My self care has more to do with chronic pain and illness, but sometimes I forget and plan too much. Sleeping 11 of the last 24 hours was needed and I won't feel ashamed for not leaving the house last night.
Scheduled self care, in a check list, feels so right.

Misguidedmommy

I feel, like we are getting dangerously close to Amy painting something, that will turn into a remodel. Lets talk paint colors.

Patrice

You’re doing great!

lisa keegan

thank you for being you

Lindsay

Yes to the chocolate chip cookie. No to the feeling bad. Thank you for the reminder, and may we all remember to be nice to ourselves, at least sometimes.

EmilyG

I was feeling down this evening and realized I should tell you that one of my hacks is to sit down and read through your old archives. Seeing Baby Ike and mini chef Ezra never fails to help me feel better, plus it’s like hearing from a friend. Came here to mention it and found this perfect post to comment on. Keep on keeping on...your work is appreciated and truly helps others. Plus those rainbow shoes are amazing!

Jen

You're the best. ♥️

Nancy

Good job, toots. 💜

Kate B

Feeling this hardcore this week, as we work on my anxiety issues (a) two weeks after a massive depression episode and (b) the week we move two kids and three cats across the country. Timing Is Everything. But also: non-linear progress. The biggest takeaway for me about my depression was to make small changes slowly, without focusing on the effect. I had so much resting on the effect of any change that I could make none; allowing myself to make changes without putting so much importance on the outcome was huge.

rose

Hurrah for you. Fighting back is long and slow and hard but so much better than the alternatives. Keep fighting.

Robin

I just read this article and thought I’d you. I hope it’s not out of line to share. So glad you’re doing well. https://www.vox.com/first-person/2018/7/24/17603616/depression-treatment-severe-ketamine-special-k

Lisa

I think everyone needs a frisbee pool.

Also today on Corporette Kat recommended this habit-tracking app, the interface looks very happy to me, might be fun? If you get bored of Wanderlust? xoxox.

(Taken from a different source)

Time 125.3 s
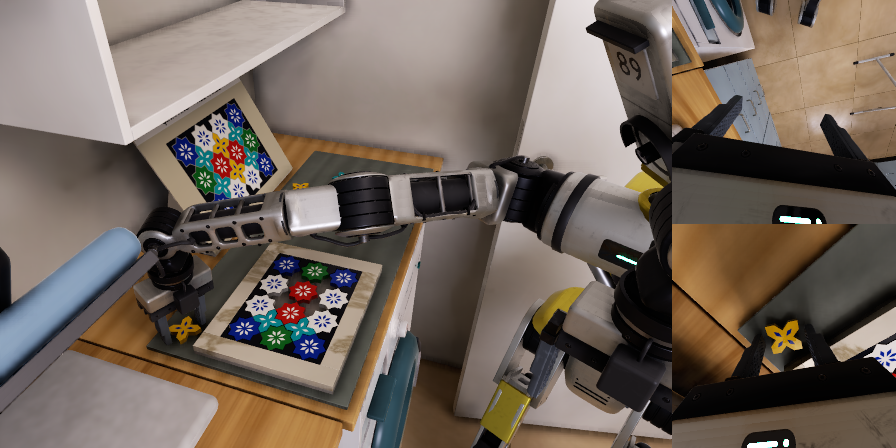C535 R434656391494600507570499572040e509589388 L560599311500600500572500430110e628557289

https://corporette.com/done-app/

Carrie

I started wunderlist because of this post. It’s helping with my self care. Thanks!

Kelli

Way to be sister!

I’ve been at war with my mental health for a large chunk of my life, and now, at 39, I’m learning that depression, like the Wu-Tang Clan, ain’t nothing to fuck with.

Those mundane daily routines that I took for granted like, getting out of bed and brushing my fucking teeth, are celebrated, cause hot damn bitches! I’m making forward progression! Getting things organized slooooowly is helping big time. My house and everything in it has become tangible reminders of that depression war. Those gagillion tiny routines that were shoved in corners, behind closet doors, in the bins, under the beds, that anxiety was too nervous to tackle and depression that just wanted to take a nap.

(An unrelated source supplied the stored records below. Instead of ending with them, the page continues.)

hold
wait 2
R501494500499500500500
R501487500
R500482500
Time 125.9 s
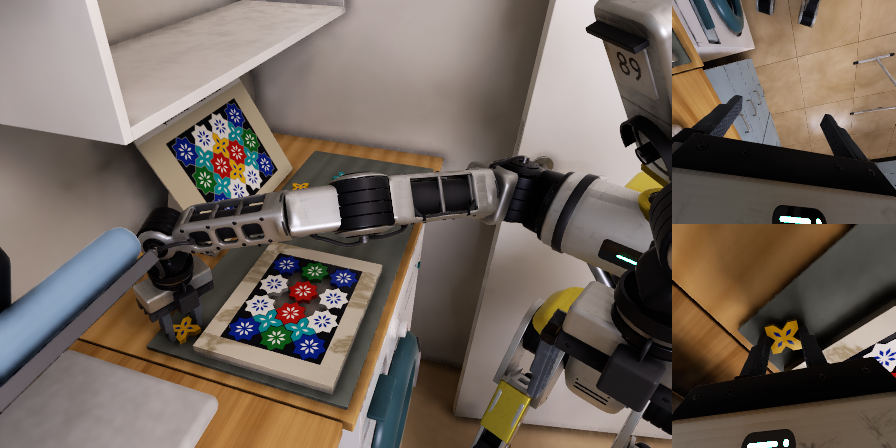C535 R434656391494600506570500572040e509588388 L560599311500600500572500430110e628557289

I know now that I can’t make it all go away, but I’m learning to manage it one day at a time. Thank you for your honesty Amy! And thank you for hot ham. Hot fucking ham!

Shelly Kroll

YAY PORCH TOAD!

Dana

I love everything in this post! I hope you continue taking care of yourself and doing well. I also help you tell Jason if you aren’t, no faking with him at least!

The comments to this entry are closed.